Appendix G. Installing and Configuring Tripwire

Tripwire v2.3 software ensures the integrity of critical system files and directories by identifying all changes made to specified system files and directories. Configure Tripwire software to monitor your system in the way that is best for you.

Tripwire software works by comparing files and directories against a baseline. It generates the baseline by taking a snapshot of specified files and directories in a known secure state. Tripwire software then compares the current system against the baseline and reports any modifications, additions, or deletions. Use Tripwire software for system security, intrusion detection, damage assessment, and recovery forensics.

While it is recommended that Tripwire be selected and installed during the Red Hat Linux 7.0 installation process, it is possible to install it after your Red Hat Linux system has been installed. The following steps outline this process:

  1. Locate the RedHat/RPMS directory on the Red Hat Linux 7.0 CD-ROM.

  2. Locate the Tripwire binary RPM.

  3. Type rpm -i <name> (where <name> is the name of the Tripwire RPM found in step 2)

  4. After installing the Tripwire binary RPM, follow the post-installation instructions outlined below.

Note

We recommend you read the release notes and README file.

Post-Installation Instructions

The Tripwire binary RPM installs the basic program files needed to run the software. However, this installation does not complete custom configurations that Tripwire 2.3 needs to perform correctly. After you unpack the RPM, you must:

  1. Run the configuration script /etc/tripwire/twinstall.sh to sign these files. This script walks you through the processes of setting passphrases and signing the Tripwire policy and configuration files.

    NotePlease Note
     

    Once encoded and signed, the configuration file should not be renamed or moved.

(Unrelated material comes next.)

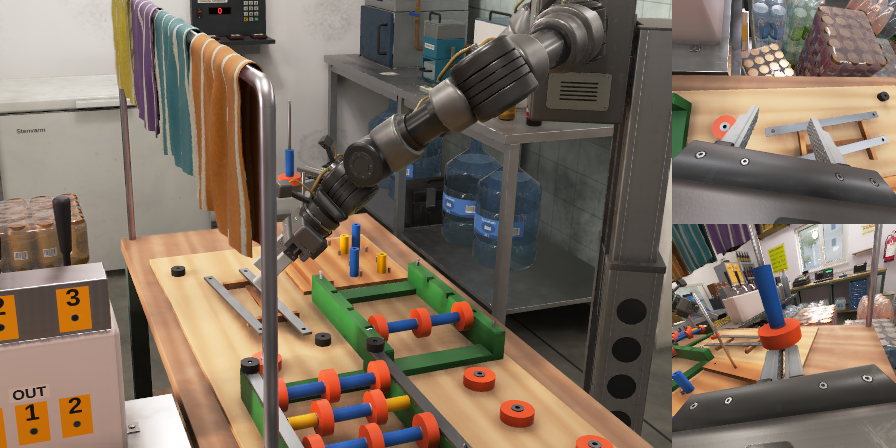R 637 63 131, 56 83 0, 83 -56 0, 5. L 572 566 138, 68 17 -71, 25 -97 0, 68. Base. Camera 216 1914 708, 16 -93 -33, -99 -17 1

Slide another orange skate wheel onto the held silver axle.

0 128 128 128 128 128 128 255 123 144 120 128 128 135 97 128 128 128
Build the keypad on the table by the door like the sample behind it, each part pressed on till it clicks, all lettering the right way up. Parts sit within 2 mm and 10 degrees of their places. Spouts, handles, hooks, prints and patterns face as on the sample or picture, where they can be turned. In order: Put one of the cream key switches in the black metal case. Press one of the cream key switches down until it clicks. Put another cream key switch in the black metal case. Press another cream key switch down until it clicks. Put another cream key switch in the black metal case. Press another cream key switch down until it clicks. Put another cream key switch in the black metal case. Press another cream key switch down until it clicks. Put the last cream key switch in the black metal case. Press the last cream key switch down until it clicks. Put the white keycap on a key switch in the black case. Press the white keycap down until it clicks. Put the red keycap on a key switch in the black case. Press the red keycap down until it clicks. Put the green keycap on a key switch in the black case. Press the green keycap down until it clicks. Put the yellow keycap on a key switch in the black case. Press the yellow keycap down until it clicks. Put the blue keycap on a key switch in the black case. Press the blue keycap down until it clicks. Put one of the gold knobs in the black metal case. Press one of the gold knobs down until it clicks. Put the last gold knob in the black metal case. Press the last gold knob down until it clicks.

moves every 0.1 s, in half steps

  2. Initialize the Tripwire database file. (/usr/sbin/tripwire--init)

  3. Run the first integrity check. (/usr/sbin/tripwire--check)

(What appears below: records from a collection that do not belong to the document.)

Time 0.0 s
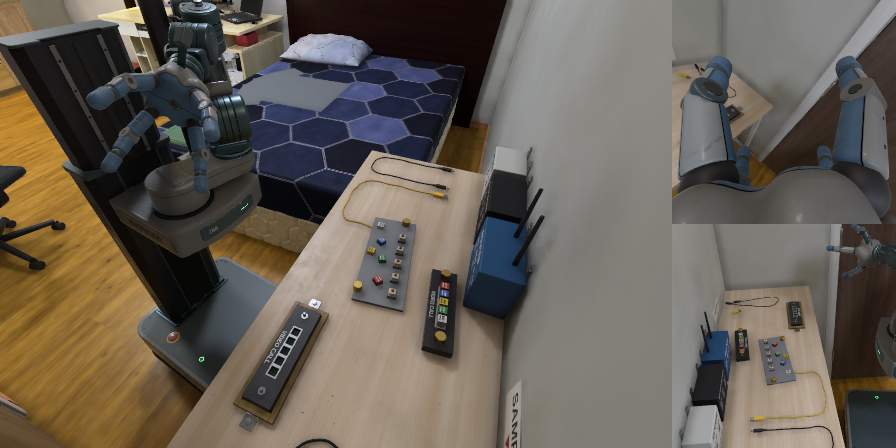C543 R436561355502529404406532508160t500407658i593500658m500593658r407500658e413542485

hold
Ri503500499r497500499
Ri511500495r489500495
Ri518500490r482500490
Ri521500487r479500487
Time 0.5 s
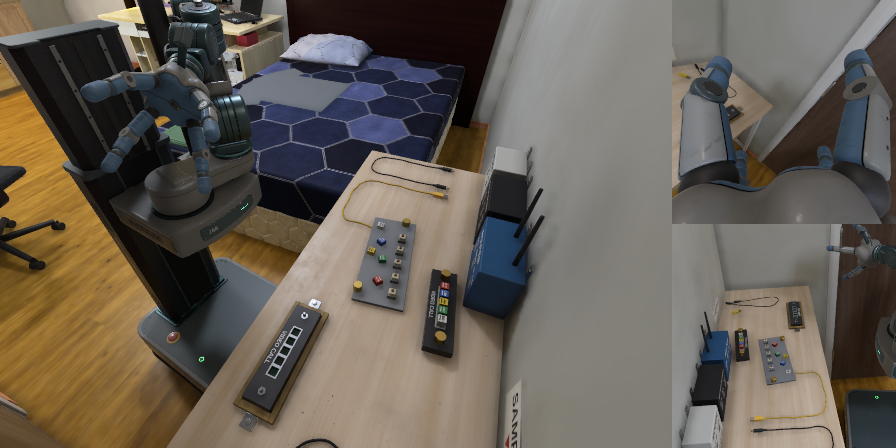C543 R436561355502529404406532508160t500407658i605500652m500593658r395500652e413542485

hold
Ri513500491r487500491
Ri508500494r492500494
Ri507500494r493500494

  4. Edit the configuration file (twcfg.txt) with a text editor, if desired.

  5. Edit the policy file (twpol.txt) with a text editor, if desired.

    NotePlease Note
     

    If you plan to modify the policy file, we recommend you do so before running the configuration script. If you modify the policy file after running the configuration script, you must re-run the configuration file before initializing the database file.